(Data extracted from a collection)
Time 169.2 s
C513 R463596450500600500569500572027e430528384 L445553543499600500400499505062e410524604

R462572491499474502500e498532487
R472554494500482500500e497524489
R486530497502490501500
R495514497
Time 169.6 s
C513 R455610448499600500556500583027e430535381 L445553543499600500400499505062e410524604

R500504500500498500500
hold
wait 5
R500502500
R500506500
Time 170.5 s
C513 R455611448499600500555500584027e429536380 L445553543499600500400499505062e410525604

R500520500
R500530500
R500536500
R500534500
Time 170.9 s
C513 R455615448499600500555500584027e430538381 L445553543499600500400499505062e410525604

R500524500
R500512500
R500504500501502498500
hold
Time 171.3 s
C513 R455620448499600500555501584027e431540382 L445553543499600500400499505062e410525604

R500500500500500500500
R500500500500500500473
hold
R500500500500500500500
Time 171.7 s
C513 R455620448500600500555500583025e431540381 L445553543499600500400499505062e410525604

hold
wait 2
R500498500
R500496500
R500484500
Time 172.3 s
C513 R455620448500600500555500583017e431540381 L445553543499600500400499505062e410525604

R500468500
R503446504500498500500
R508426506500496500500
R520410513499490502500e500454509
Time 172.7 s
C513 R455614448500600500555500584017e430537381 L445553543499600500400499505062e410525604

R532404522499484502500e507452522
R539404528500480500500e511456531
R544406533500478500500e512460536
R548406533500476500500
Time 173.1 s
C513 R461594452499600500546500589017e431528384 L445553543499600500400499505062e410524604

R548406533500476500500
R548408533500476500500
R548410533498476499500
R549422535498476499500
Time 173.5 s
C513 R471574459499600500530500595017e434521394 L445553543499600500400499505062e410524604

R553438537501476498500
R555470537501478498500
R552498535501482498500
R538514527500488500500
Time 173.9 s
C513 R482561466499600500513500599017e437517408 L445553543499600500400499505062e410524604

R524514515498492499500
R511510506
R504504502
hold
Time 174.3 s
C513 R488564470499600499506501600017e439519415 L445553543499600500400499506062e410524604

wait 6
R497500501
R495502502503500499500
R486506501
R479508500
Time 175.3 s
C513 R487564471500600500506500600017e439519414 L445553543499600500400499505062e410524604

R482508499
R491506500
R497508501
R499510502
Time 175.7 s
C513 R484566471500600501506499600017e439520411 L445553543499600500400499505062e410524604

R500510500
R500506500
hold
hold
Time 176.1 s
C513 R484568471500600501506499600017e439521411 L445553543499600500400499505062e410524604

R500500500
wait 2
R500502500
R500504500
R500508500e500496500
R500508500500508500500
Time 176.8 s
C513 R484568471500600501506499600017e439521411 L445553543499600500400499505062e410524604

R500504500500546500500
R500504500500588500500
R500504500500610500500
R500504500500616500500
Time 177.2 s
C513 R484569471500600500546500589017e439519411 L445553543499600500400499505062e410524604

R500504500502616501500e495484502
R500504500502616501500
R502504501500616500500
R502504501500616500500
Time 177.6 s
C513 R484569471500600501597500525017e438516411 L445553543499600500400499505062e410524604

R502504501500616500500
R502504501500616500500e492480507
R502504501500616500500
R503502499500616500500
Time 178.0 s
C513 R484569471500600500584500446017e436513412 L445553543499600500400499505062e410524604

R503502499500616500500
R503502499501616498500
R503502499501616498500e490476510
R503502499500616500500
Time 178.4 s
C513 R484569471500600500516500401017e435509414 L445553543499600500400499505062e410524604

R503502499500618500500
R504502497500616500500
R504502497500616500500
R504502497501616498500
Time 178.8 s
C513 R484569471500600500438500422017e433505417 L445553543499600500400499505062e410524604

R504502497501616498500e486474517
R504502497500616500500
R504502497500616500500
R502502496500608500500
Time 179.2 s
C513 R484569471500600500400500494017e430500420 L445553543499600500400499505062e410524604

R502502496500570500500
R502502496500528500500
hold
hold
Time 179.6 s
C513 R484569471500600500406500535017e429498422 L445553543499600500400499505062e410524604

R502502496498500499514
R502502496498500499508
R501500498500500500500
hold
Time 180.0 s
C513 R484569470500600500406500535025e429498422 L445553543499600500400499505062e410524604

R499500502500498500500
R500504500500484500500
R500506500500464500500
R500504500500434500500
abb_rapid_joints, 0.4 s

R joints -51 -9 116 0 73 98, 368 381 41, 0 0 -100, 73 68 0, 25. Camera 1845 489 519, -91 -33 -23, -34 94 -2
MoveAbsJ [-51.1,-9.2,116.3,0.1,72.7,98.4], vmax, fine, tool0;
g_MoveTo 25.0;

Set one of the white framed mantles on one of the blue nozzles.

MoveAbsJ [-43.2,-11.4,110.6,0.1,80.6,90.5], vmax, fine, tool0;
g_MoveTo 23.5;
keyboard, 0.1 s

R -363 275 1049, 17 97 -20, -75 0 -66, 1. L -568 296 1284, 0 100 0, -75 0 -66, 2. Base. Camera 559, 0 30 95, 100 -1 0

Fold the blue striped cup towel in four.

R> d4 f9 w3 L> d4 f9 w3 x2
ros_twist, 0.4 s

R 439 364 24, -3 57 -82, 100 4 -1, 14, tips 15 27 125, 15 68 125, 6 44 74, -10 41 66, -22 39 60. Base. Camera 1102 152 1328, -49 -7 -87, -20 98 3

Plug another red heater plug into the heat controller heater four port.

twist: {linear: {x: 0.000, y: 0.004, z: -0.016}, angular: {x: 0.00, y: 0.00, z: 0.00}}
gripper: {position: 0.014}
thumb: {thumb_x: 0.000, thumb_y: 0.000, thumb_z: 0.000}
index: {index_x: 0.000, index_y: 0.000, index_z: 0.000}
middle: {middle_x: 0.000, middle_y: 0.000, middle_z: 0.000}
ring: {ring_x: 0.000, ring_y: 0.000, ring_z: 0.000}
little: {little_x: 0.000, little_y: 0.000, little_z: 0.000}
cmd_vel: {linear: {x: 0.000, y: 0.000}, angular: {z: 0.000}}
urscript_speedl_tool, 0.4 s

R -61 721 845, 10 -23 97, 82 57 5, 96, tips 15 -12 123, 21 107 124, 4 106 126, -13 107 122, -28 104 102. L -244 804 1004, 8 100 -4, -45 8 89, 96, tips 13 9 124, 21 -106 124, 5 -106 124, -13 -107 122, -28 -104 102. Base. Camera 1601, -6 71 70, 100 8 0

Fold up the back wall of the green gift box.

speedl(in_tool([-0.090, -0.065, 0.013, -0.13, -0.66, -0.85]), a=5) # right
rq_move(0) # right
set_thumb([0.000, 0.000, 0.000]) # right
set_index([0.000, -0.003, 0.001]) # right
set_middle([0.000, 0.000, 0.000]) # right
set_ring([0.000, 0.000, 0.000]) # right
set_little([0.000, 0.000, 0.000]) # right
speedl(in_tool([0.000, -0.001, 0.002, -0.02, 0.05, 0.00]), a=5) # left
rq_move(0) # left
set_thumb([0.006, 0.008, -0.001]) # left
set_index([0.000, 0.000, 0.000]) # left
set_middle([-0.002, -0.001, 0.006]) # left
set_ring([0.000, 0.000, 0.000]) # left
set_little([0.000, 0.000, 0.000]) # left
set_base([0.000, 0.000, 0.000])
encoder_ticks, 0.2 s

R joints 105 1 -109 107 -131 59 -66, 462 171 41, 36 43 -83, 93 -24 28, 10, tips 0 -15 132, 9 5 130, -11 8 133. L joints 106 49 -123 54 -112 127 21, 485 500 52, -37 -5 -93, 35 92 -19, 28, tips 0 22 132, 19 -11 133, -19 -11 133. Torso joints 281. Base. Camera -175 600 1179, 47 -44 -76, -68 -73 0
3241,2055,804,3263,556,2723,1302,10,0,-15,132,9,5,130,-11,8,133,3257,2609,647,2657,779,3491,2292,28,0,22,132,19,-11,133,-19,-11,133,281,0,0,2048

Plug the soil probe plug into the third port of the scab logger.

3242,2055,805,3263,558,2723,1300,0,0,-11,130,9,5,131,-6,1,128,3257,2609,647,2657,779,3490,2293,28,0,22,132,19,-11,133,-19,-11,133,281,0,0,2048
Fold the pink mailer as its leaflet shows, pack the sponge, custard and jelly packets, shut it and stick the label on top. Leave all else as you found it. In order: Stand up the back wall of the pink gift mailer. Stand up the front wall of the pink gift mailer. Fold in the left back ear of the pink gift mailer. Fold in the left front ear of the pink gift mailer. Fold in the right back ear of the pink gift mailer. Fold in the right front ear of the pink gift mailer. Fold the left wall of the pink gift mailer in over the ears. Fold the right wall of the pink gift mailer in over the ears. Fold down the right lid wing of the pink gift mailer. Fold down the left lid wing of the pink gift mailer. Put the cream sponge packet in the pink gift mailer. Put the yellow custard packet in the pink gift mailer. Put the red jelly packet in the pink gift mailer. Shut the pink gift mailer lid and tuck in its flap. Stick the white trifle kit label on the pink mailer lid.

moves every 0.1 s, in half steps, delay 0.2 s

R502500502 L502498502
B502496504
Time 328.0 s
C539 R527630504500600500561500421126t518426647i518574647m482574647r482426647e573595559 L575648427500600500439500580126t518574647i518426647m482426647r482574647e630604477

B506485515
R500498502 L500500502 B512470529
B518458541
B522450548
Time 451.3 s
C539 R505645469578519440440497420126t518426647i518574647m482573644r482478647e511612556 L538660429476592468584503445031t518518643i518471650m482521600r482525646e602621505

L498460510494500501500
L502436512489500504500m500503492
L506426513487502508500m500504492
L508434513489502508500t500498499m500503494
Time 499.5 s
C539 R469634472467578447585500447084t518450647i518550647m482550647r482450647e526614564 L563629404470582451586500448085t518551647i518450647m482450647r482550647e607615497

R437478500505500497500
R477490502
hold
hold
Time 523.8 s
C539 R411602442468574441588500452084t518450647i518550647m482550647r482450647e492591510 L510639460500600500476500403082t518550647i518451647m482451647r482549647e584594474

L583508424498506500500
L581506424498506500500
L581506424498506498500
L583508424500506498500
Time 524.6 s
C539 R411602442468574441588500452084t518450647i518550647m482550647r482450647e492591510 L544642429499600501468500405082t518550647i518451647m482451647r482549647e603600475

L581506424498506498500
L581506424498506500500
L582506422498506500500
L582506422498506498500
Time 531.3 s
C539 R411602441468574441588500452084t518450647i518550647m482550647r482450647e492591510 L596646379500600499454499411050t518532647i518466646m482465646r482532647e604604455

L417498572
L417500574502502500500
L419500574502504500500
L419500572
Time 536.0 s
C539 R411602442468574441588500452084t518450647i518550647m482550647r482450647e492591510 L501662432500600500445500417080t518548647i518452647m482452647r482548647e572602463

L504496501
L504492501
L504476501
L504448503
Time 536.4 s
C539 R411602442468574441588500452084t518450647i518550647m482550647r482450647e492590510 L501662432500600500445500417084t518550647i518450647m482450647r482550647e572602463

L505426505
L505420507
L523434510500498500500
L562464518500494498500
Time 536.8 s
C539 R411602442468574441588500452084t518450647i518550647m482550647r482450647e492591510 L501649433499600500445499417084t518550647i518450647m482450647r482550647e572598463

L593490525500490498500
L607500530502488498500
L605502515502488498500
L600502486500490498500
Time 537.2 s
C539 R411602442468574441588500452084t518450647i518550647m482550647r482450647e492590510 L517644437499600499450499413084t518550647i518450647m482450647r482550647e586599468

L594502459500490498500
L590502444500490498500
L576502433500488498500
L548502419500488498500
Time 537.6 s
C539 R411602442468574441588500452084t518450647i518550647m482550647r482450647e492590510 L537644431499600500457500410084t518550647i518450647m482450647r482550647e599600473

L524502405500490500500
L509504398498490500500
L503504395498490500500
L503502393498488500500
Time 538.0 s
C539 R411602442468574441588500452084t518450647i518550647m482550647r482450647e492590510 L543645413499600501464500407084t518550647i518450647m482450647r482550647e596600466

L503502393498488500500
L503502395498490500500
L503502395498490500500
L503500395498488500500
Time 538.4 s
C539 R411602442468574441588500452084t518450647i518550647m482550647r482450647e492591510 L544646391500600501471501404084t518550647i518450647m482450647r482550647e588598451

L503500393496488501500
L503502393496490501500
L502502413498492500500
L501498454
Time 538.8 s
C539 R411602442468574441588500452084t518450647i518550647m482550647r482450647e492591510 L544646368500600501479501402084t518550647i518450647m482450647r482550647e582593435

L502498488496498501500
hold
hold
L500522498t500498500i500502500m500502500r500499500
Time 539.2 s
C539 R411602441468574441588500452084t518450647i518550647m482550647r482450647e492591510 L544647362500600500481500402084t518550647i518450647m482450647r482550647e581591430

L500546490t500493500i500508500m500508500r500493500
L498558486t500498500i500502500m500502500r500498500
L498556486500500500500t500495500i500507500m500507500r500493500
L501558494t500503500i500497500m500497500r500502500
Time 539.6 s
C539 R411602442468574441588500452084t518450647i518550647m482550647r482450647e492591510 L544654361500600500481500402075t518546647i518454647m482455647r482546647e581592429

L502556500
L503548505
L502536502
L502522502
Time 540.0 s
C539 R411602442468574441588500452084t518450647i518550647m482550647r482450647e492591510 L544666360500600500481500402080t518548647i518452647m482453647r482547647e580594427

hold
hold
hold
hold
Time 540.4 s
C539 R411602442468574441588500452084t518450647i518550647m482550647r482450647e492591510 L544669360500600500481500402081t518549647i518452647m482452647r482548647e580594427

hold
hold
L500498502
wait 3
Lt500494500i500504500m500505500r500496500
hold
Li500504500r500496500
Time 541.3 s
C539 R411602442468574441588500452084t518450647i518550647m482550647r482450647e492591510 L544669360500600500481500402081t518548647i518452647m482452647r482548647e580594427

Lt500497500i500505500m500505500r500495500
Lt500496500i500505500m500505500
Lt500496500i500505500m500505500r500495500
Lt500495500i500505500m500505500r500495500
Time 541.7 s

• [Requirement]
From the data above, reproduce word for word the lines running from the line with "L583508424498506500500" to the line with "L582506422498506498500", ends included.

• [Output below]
L583508424498506500500
L581506424498506500500
L581506424498506498500
L583508424500506498500
Time 524.6 s
C539 R411602442468574441588500452084t518450647i518550647m482550647r482450647e492591510 L544642429499600501468500405082t518550647i518451647m482451647r482549647e603600475

L581506424498506498500
L581506424498506500500
L582506422498506500500
L582506422498506498500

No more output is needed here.